Und von denen behauptet er, was hoffentlich auch schon bekannt ist (sei es aus Platon oder aus Aristoteles oder aus eigener Erfahrung), daß die Erkenntnisformen sich jeweils auf irgendeinen Gegenstand beziehen, daneben aber auch auf die Erkenntnis selber. Dieses Sich-beziehen-auf nennt man seit der Scholastik „Intention“ und bereits die Linguistik unterscheidet bei den Verben Transitivität, Intransivität, Reflexivität. 

Aristoteles sagt also, daß die kognitiven Verhalten hauptsächlich objektgerichtet sind, nebenbei aber auch reflexiv eingestellt. Ihre Intentionalität ist also immer schon zwischen mehreren Richtungen „gestreut“. 

Ich habe die Richtungen in hauptsächliche und nebensächliche unterschieden – eine Art Bewertung, die sich häufig pragmatisch durchsetzt. Ich würde sogar sagen, daß auch Aristoteles der Objektorientierung einen pragmatischen Vorrang einräumt, weil das Sich-zurechtfinden in der Welt Außenorientierung erfordert. Insofern es aber dabei darum geht, in der Welt sich zurechtzufinden, muß die Reflexiveinstellung ständig mitgeleistet werden. 

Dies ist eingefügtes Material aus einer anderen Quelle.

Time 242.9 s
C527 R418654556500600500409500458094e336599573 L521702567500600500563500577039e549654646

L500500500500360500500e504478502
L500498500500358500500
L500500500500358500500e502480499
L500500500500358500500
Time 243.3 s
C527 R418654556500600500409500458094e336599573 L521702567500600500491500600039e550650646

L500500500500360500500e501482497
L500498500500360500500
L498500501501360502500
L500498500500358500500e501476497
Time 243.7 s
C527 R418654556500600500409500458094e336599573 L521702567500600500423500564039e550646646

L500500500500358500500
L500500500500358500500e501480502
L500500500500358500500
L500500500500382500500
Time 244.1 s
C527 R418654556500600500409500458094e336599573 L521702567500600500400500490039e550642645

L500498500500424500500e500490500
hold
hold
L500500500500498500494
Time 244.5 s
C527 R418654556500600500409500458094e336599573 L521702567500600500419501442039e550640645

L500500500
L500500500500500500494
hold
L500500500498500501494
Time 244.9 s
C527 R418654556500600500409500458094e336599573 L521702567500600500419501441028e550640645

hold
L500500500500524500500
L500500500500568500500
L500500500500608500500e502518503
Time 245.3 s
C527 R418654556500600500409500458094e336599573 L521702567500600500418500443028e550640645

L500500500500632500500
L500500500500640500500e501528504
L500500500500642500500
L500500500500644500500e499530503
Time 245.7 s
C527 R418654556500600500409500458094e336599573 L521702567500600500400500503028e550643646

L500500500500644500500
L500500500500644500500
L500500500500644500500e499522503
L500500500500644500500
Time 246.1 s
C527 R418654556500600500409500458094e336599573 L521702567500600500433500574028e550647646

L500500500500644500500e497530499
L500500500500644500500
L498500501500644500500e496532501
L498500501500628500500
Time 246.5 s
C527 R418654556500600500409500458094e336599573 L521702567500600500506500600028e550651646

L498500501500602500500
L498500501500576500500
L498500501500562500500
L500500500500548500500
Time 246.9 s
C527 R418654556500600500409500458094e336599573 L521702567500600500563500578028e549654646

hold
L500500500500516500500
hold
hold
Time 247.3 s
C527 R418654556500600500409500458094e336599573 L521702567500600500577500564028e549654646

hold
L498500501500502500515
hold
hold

Neben so einem pragmatischen Gesichtspunkt spielt für die aristotelische Hervorhebung der Einswerdung des Denkens mit dem Gedachten eine ganz spezielle Erkenntnisontologie eine Rolle, die sich in zwei beinahe esoterischen Thesen ausdrückt: erstens daß sowohl das Erkennende wie auch das Erkannte sich aktualisieren und die beiden Aktualisierungen zusammenschießen, wobei Erkennendes und Erkanntes seinsmäßig unterschieden bleiben; zweitens daß die Seele irgendwie alle die Dinge ist.